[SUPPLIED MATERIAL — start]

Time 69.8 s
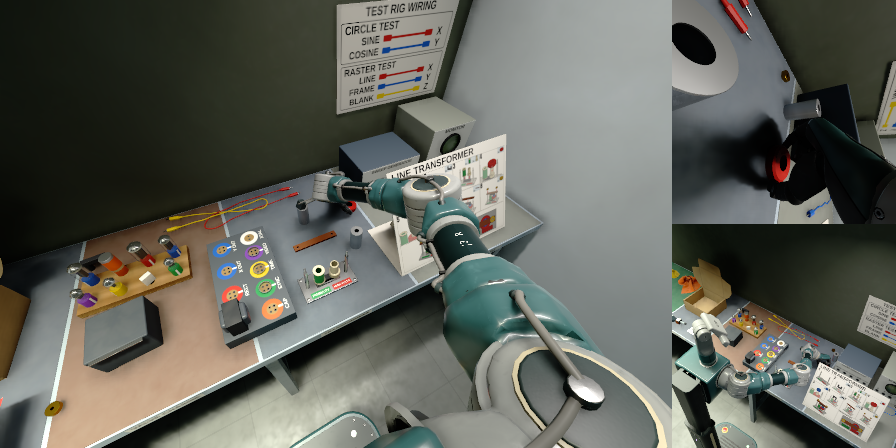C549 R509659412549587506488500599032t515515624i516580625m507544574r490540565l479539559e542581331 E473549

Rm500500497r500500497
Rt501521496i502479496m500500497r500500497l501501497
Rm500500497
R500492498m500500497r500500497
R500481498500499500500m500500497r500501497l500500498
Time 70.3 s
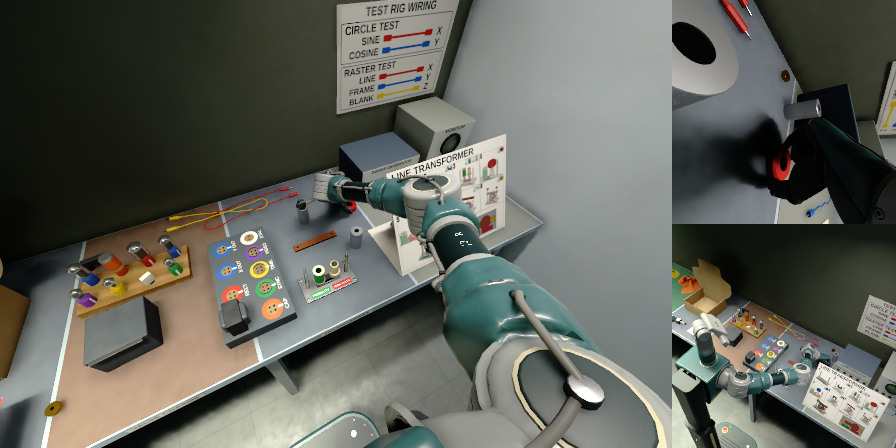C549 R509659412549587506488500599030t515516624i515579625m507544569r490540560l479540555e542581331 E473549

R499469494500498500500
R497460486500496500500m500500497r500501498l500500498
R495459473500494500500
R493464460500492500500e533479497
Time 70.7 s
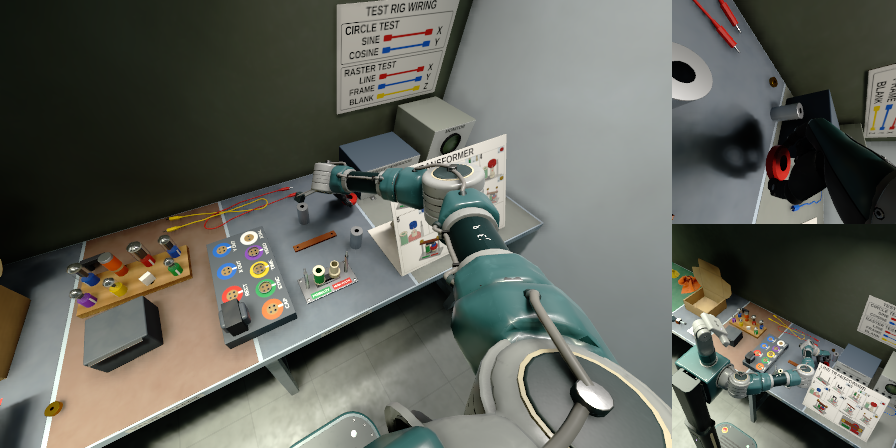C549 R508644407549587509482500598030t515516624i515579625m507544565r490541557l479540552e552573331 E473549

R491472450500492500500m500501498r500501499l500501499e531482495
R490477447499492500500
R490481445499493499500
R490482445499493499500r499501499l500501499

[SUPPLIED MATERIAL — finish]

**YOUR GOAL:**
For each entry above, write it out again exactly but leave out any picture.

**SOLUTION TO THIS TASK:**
Time 69.8 s
C549 R509659412549587506488500599032t515515624i516580625m507544574r490540565l479539559e542581331 E473549

Rm500500497r500500497
Rt501521496i502479496m500500497r500500497l501501497
Rm500500497
R500492498m500500497r500500497
R500481498500499500500m500500497r500501497l500500498
Time 70.3 s
C549 R509659412549587506488500599030t515516624i515579625m507544569r490540560l479540555e542581331 E473549

R499469494500498500500
R497460486500496500500m500500497r500501498l500500498
R495459473500494500500
R493464460500492500500e533479497
Time 70.7 s
C549 R508644407549587509482500598030t515516624i515579625m507544565r490541557l479540552e552573331 E473549

R491472450500492500500m500501498r500501499l500501499e531482495
R490477447499492500500
R490481445499493499500
R490482445499493499500r499501499l500501499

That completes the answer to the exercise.